I've been looking at Carbon Brief's Guest post: Why the 1.5C warming limit is not yet a geophysical impossibility

It's by Dr Richard Millar who is is a postdoctoral research fellow at the Oxford Martin Net Zero Carbon Investment Initiative.
The Millar et al. paper is here

I've only skimmed it so far and have not at all begun to really assimilate it.  As I understand it (disclaimer!) it's based on assumptions about the distribution of values for TCR and ECS that ultimately come from the IPCC AR5, which they note is consistent with observations but lower than (some) models:

Our median estimate climate response (TCR = 1.6 °C, ECS = 2.6 °C) is defined as the median of log-normal distributions consistent with IPCC-AR5 likely bounds on the TCR and ECS (TCR: 1.0–2.5 °C; ECS: 1.5–4.5 °C). From this, the likely above/below values are found from the 33rd and 67th percentiles of the distribution (TCR: 1.3–1.9 °C; ECS: 2.0–3.3 °C). The median TCR of this log-normal distribution is significantly lower than in the IPCC-AR5 ESM ensemble but is more consistent with observed warming to date than many ensemble members (see Supplementary Methods), indicative of the multiple lines of evidence used to derive the IPCC-AR5 uncertainty ranges.
Those values of TCR and ECS are reasonably realistic IMVHO (though others here will vehemently disagree) but I'm still dubious about Millar et al's conclusions regarding avoidance of 1.5 C warming.  I will wait to say more until I've had time to read further.

Ned,

You are correct that "... others here will vehemently disagree ..." that using AR5 median values for TCR and ECS is a good idea for calculating the remaining carbon budget, as Proistosescu & Huybers (2017), and others since AR5 was published, have clearly demonstrated that AR5 erred on the side of least drama w.r.t. these values:

Cristian Proistosescu and Peter J. Huybers (05 Jul 2017), "Slow climate mode reconciles historical and model-based estimates of climate sensitivity", Science Advances, Vol. 3, no. 7, e1602821, DOI: 10.1126/sciadv.1602821

http://advances.sciencemag.org/content/3/7/e1602821

Extract: "The latest Intergovernmental Panel on Climate Change Assessment Report widened the equilibrium climate sensitivity (ECS) range from 2° to 4.5°C to an updated range of 1.5° to 4.5°C in order to account for the lack of consensus between estimates based on models and historical observations. The historical ECS estimates range from 1.5° to 3°C and are derived assuming a linear radiative response to warming. A Bayesian methodology applied to 24 models, however, documents curvature in the radiative response to warming from an evolving contribution of interannual to centennial modes of radiative response. Centennial modes display stronger amplifying feedbacks and ultimately contribute 28 to 68% (90% credible interval) of equilibrium warming, yet they comprise only 1 to 7% of current warming. Accounting for these unresolved centennial contributions brings historical records into agreement with model-derived ECS estimates."
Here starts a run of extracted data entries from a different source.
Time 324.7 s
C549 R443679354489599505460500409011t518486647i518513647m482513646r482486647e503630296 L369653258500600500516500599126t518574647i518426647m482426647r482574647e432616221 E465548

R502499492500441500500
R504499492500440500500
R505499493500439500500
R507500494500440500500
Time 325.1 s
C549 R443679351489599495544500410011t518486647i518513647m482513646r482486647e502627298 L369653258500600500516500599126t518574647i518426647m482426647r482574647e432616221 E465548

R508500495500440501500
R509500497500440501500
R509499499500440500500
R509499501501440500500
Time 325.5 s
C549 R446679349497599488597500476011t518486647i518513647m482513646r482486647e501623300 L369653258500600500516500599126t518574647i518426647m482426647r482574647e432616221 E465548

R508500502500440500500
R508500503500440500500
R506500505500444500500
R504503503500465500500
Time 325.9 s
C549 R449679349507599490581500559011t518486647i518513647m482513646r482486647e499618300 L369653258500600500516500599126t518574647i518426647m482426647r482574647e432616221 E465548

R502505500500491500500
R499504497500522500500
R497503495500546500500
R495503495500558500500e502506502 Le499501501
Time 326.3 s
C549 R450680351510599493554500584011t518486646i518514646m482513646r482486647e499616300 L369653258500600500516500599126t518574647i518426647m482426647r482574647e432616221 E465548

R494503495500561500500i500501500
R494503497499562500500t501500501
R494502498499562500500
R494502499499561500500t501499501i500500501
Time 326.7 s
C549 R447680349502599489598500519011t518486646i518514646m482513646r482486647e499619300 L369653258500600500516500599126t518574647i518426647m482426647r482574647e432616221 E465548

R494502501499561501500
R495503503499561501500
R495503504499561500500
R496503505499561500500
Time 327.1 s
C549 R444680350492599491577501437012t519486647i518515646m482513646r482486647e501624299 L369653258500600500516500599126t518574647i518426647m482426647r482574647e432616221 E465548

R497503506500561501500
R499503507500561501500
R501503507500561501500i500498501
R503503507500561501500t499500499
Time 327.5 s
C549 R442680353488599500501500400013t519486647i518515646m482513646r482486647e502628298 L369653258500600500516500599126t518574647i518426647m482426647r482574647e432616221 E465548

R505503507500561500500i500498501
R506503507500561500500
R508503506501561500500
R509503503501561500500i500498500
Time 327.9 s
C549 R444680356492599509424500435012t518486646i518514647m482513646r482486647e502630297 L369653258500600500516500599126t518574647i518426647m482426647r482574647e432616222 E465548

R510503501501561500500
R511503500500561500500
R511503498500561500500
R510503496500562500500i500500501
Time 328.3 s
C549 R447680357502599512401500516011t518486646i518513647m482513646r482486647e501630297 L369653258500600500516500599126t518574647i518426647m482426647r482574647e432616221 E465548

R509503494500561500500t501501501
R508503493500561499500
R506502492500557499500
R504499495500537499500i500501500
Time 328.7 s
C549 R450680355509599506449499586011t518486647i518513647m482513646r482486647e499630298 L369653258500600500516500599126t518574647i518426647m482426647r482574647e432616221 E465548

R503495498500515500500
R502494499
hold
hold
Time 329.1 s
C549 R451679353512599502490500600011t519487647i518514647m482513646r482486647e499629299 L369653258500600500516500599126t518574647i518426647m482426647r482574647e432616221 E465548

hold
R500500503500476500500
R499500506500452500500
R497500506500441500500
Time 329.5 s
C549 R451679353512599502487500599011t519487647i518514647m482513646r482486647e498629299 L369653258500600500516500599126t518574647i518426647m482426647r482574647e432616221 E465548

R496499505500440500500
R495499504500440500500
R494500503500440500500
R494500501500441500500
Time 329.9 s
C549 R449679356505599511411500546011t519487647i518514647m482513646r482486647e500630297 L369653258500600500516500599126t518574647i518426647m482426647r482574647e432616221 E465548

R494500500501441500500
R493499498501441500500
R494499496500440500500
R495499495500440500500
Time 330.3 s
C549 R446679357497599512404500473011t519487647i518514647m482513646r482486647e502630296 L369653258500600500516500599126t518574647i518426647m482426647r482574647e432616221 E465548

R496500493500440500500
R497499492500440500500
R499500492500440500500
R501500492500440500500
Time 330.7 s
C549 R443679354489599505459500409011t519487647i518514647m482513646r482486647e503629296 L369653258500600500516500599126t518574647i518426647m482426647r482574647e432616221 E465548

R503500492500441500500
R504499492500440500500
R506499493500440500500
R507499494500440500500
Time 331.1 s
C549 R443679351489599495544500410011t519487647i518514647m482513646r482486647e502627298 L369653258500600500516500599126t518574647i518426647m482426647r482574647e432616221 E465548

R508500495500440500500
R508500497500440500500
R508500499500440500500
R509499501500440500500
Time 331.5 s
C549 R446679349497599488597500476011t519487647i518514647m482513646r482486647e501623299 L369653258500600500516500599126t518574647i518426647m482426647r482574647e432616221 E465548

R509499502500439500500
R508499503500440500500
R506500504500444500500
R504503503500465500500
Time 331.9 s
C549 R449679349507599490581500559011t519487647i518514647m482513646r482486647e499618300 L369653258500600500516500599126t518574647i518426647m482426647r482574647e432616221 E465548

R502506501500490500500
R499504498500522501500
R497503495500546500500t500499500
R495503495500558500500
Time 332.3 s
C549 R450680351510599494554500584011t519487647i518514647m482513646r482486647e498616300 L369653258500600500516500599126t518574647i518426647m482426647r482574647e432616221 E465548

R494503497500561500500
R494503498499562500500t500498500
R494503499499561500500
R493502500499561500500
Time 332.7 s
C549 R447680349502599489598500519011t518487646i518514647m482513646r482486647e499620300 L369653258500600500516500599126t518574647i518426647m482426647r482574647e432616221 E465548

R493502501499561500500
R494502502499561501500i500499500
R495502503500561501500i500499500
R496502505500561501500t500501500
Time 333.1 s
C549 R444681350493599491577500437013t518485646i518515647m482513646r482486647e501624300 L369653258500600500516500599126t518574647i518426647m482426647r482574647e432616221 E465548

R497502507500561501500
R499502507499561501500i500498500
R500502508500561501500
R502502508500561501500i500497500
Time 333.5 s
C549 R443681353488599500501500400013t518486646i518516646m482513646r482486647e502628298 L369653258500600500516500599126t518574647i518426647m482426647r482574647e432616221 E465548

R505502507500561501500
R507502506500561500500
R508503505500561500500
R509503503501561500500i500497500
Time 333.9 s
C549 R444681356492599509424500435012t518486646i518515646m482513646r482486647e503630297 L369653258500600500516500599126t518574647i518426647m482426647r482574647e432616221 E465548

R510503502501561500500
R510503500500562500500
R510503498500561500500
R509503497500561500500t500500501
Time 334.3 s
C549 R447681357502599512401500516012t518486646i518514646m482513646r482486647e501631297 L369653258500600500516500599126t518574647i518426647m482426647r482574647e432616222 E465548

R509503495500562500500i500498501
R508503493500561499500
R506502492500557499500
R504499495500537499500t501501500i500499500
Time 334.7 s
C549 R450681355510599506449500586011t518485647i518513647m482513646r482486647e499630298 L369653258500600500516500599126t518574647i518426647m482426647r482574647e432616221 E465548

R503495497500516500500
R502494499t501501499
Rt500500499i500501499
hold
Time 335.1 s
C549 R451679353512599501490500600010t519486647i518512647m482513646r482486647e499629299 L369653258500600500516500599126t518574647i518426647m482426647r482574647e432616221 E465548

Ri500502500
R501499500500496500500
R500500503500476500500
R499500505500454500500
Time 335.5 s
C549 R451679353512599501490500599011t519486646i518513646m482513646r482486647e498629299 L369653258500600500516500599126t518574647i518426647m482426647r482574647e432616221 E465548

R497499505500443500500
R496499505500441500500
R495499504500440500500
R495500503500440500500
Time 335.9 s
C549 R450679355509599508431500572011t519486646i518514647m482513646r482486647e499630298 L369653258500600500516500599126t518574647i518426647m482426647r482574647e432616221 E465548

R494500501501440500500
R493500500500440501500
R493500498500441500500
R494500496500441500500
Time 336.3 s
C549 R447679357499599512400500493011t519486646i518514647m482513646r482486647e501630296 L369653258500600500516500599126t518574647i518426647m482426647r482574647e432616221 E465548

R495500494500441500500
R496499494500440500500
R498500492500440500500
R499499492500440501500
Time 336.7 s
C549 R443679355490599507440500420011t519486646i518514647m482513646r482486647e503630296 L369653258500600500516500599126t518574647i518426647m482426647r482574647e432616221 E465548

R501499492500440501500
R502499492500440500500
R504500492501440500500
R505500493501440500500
See also the linked article entitled: "Why the climate is more sensitive to carbon dioxide than weather records suggest"

https://phys.org/news/2017-07-climate-sensitive-carbon-dioxide-weather.html

Extract: "According to their statistical analysis, historical weather observations reveal only a portion of the planet's full response to rising CO₂ levels. The true climate sensitivity will only become manifest on a time scale of centuries, due to effects that researchers call "slow climate feedbacks".

To understand this, it is important to know precisely what we mean when we talk about climate sensitivity. So-called "equilibrium climate sensitivity", or slow climate feedbacks, refers to the ultimate consequence of climate response – in other words, the final effects and environmental consequences that a given greenhouse gas concentration will deliver.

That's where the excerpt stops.